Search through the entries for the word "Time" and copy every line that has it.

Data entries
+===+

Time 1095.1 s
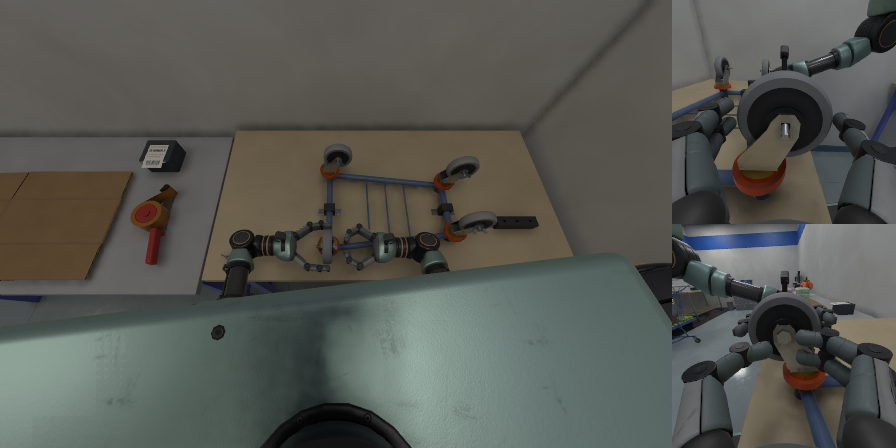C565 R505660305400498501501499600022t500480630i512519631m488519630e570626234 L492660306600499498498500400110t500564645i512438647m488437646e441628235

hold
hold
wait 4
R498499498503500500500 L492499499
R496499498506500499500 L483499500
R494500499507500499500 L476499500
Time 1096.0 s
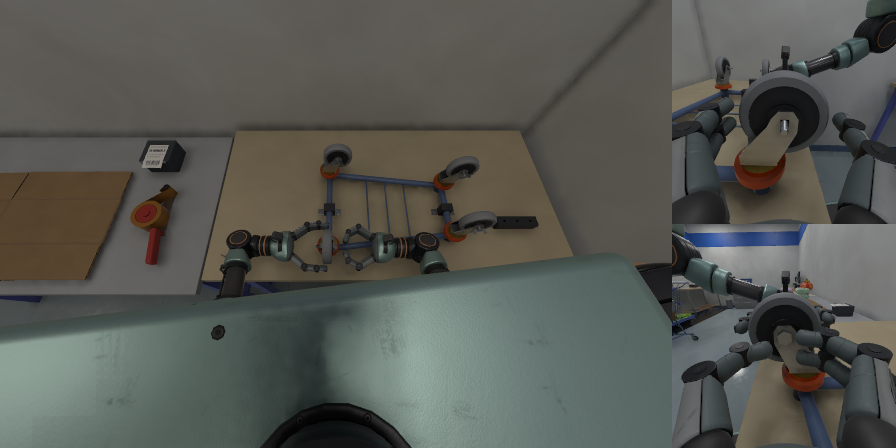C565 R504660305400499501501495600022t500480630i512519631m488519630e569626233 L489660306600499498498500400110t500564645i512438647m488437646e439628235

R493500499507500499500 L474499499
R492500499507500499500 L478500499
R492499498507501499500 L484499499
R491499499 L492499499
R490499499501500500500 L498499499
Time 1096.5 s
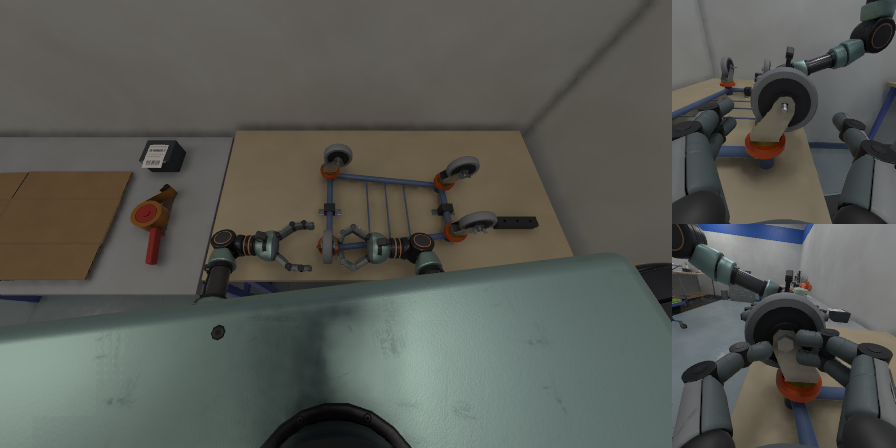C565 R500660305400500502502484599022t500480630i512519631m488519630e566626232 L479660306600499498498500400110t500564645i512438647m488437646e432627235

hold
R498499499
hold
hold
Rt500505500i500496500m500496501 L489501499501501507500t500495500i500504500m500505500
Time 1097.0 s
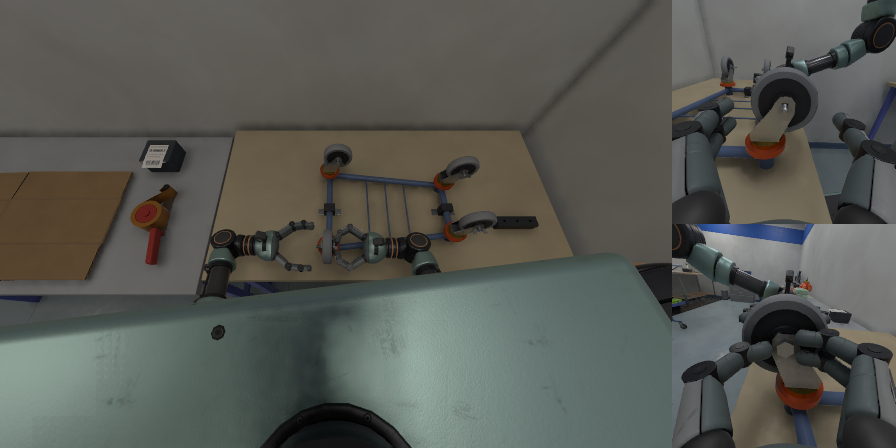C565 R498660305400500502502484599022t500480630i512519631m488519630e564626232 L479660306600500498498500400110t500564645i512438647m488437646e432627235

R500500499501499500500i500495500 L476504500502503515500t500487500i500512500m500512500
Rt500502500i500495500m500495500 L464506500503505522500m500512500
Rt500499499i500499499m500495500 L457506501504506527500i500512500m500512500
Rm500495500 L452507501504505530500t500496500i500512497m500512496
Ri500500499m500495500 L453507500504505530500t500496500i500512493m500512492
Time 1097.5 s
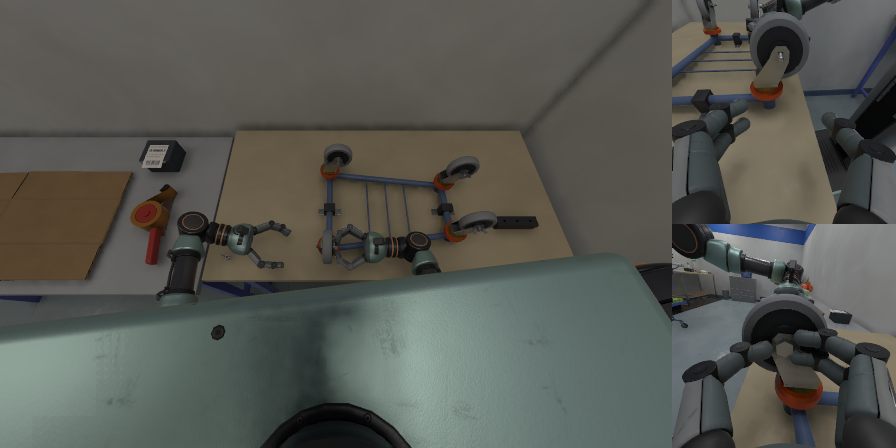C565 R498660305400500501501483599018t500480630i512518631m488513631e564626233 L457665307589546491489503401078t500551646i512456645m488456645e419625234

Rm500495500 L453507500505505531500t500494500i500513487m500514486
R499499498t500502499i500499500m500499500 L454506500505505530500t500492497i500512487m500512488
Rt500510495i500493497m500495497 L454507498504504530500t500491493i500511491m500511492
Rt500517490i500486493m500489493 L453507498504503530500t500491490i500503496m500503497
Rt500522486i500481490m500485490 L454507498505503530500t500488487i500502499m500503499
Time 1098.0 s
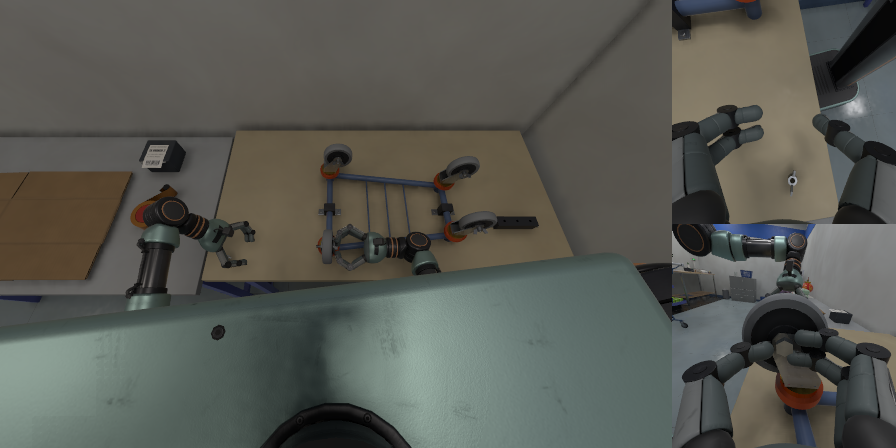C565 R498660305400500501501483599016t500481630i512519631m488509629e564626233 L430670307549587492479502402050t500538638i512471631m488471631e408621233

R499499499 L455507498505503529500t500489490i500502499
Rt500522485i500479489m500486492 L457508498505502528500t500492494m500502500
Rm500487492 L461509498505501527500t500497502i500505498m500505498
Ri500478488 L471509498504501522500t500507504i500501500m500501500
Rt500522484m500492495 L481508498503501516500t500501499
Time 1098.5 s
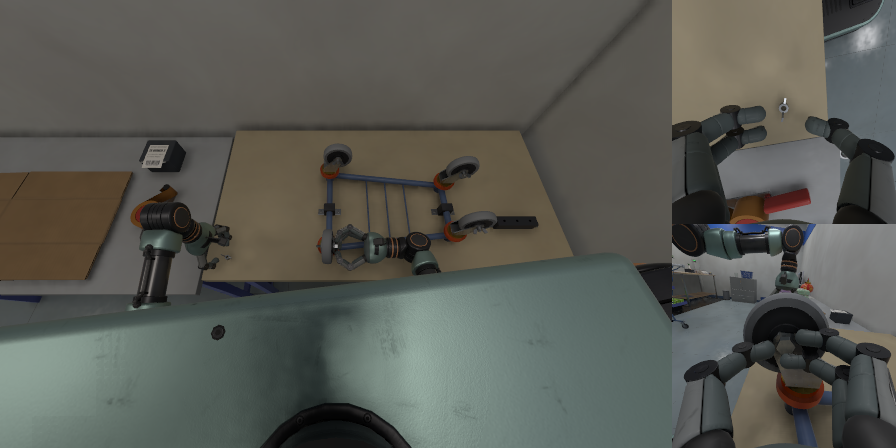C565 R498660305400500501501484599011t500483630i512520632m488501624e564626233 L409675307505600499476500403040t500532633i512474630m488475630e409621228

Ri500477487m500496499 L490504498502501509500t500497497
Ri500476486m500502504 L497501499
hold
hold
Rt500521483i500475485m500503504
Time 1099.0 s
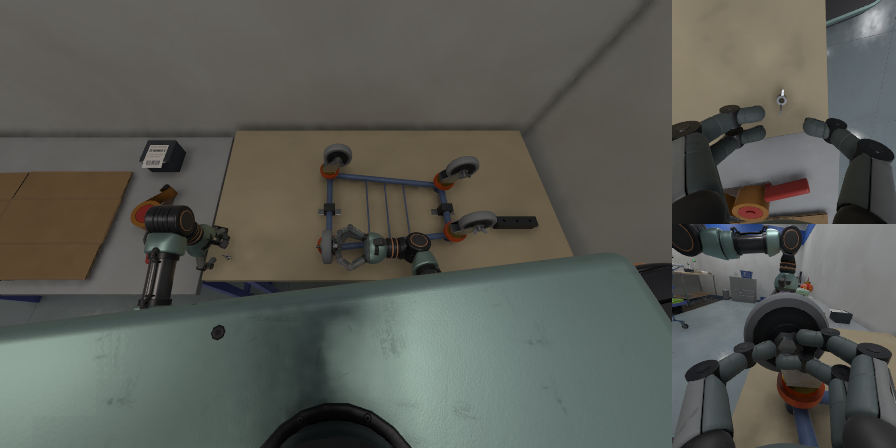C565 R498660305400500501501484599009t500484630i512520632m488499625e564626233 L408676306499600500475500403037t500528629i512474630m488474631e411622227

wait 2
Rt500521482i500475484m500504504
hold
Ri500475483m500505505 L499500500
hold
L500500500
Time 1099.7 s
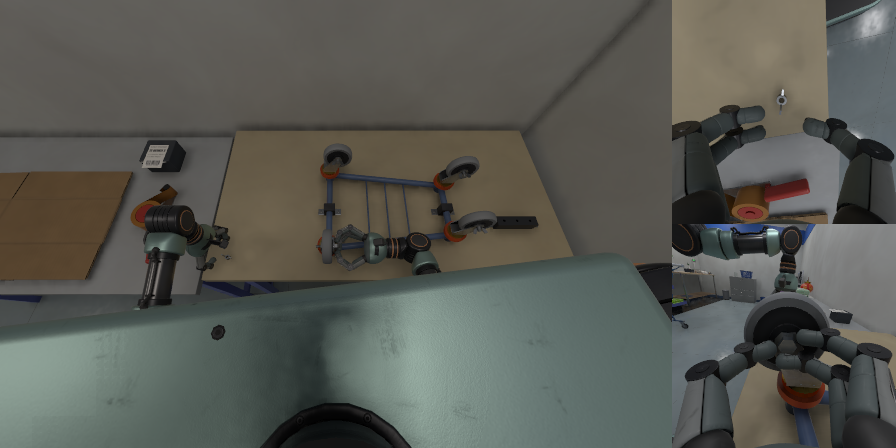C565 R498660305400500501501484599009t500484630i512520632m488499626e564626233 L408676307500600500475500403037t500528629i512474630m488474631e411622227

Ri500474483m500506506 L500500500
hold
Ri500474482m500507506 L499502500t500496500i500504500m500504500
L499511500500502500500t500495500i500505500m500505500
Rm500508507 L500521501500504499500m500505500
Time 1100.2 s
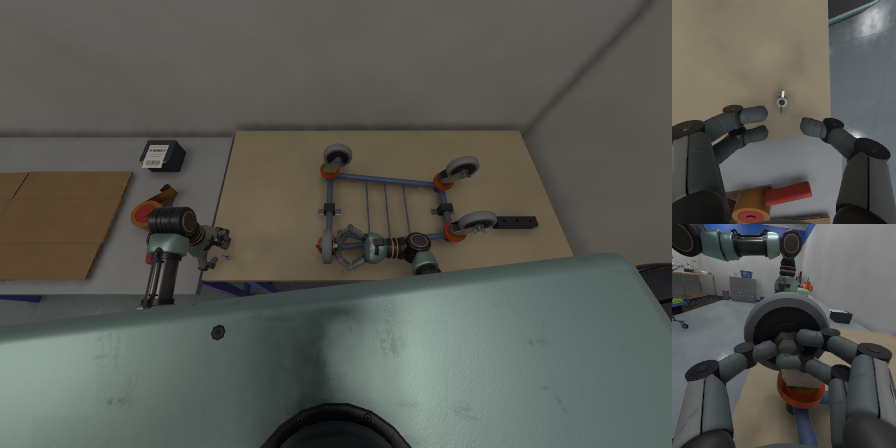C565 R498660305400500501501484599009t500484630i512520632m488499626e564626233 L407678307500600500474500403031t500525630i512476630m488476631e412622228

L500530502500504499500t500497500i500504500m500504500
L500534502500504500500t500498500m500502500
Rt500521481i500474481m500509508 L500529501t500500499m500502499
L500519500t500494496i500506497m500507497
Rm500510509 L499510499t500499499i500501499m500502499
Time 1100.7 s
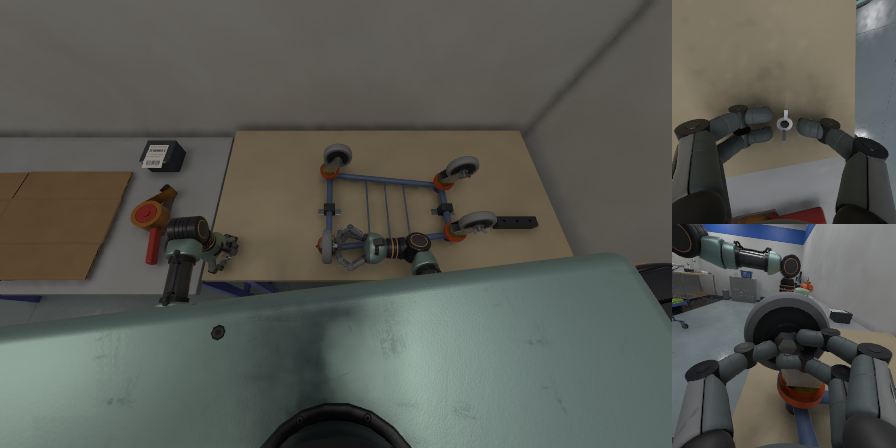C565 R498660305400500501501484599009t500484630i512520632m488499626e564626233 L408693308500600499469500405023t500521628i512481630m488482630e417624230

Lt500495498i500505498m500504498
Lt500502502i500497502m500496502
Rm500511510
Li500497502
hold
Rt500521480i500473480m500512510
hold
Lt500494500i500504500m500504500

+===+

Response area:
Time 1095.1 s
Time 1096.0 s
Time 1096.5 s
Time 1097.0 s
Time 1097.5 s
Time 1098.0 s
Time 1098.5 s
Time 1099.0 s
Time 1099.7 s
Time 1100.2 s
Time 1100.7 s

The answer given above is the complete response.